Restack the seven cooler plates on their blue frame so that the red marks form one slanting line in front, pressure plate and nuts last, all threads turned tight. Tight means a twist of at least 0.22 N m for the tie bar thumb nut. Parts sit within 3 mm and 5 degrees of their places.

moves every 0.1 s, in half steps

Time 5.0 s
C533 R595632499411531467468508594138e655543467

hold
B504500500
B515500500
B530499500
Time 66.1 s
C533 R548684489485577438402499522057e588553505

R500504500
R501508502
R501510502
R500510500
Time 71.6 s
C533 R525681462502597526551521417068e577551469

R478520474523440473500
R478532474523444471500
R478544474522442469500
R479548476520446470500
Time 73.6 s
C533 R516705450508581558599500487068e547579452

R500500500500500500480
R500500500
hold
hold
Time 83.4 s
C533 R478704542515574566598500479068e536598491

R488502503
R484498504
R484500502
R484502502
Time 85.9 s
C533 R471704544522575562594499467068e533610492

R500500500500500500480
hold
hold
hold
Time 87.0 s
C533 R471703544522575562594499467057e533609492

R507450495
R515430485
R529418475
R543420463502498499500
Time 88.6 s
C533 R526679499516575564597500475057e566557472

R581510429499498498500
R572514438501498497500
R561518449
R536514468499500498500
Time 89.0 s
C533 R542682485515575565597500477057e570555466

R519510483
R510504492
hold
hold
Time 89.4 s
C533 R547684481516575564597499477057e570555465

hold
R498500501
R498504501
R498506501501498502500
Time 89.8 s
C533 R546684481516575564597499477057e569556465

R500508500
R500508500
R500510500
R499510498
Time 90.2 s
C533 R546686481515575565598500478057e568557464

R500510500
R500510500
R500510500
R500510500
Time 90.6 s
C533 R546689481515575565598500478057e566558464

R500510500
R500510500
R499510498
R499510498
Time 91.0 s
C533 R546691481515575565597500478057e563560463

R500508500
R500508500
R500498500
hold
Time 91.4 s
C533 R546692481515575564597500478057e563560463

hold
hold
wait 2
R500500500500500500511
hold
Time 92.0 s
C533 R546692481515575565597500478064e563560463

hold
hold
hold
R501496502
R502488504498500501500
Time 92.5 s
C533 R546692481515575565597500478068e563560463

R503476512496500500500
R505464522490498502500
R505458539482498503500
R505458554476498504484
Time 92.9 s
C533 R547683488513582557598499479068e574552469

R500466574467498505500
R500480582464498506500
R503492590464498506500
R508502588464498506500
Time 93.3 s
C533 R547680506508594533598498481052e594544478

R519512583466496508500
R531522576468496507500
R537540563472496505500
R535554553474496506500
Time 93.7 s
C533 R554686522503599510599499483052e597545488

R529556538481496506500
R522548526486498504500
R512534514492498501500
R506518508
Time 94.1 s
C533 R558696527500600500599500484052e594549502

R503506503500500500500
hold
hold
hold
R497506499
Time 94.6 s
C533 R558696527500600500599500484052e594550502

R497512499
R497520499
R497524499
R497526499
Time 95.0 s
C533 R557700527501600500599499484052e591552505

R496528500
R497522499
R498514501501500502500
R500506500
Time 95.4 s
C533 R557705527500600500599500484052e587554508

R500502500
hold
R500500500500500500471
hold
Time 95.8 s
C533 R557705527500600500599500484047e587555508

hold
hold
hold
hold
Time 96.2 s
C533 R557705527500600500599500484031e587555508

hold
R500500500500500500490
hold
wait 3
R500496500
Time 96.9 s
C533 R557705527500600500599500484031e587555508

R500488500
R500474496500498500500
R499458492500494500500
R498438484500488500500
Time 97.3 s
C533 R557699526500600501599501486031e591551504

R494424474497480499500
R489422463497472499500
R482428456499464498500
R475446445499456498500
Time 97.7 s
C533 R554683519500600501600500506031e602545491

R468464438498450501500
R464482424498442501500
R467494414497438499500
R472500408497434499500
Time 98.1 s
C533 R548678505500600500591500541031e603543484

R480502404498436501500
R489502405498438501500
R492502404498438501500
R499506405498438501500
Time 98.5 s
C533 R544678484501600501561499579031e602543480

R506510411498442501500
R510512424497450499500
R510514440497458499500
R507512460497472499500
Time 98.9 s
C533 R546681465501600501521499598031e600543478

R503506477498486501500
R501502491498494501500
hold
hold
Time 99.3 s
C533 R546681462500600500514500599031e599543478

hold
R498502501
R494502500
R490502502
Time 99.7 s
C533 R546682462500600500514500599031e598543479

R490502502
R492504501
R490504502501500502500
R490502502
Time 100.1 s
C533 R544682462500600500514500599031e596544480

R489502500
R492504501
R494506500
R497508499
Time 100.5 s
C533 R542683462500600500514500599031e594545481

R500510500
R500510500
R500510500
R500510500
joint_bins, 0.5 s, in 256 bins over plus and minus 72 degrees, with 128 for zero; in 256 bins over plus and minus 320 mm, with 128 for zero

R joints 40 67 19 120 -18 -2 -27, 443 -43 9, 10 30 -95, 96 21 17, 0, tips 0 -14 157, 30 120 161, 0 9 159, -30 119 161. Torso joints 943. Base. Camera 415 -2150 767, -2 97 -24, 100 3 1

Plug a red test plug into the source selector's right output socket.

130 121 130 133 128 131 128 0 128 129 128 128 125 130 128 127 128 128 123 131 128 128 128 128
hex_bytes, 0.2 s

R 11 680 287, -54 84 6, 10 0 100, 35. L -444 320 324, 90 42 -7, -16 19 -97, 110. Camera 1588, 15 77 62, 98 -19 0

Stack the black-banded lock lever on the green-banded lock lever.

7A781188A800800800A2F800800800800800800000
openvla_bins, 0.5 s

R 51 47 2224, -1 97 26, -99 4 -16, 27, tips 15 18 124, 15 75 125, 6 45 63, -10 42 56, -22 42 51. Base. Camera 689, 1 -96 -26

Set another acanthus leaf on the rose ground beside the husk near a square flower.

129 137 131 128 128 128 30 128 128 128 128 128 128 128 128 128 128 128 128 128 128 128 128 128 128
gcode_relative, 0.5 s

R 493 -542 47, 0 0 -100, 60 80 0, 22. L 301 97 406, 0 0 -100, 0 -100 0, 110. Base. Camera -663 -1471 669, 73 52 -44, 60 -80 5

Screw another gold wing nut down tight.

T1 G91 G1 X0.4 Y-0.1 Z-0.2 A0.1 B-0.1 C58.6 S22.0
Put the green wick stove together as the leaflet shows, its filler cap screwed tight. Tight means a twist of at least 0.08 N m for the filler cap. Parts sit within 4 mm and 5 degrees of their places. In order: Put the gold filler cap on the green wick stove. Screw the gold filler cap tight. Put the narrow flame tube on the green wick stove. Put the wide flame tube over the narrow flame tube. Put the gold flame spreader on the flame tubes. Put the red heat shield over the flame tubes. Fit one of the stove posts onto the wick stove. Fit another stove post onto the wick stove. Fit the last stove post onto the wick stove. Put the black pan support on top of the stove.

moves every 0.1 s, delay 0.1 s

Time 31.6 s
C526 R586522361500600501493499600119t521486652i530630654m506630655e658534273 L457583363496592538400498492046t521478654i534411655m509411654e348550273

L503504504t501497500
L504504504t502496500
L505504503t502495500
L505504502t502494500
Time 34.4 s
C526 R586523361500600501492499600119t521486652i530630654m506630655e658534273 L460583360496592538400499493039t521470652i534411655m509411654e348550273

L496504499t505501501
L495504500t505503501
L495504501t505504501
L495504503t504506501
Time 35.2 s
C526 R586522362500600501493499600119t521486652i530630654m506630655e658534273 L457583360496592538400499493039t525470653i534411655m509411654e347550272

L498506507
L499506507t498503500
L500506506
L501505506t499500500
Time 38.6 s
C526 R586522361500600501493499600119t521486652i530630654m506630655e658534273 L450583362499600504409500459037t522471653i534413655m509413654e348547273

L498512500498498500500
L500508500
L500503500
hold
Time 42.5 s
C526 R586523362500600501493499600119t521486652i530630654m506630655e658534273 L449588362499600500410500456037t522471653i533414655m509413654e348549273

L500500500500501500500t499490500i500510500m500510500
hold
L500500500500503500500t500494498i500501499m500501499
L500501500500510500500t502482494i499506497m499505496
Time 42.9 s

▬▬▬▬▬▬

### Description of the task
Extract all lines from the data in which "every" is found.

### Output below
moves every 0.1 s, in half steps
moves every 0.1 s, delay 0.1 s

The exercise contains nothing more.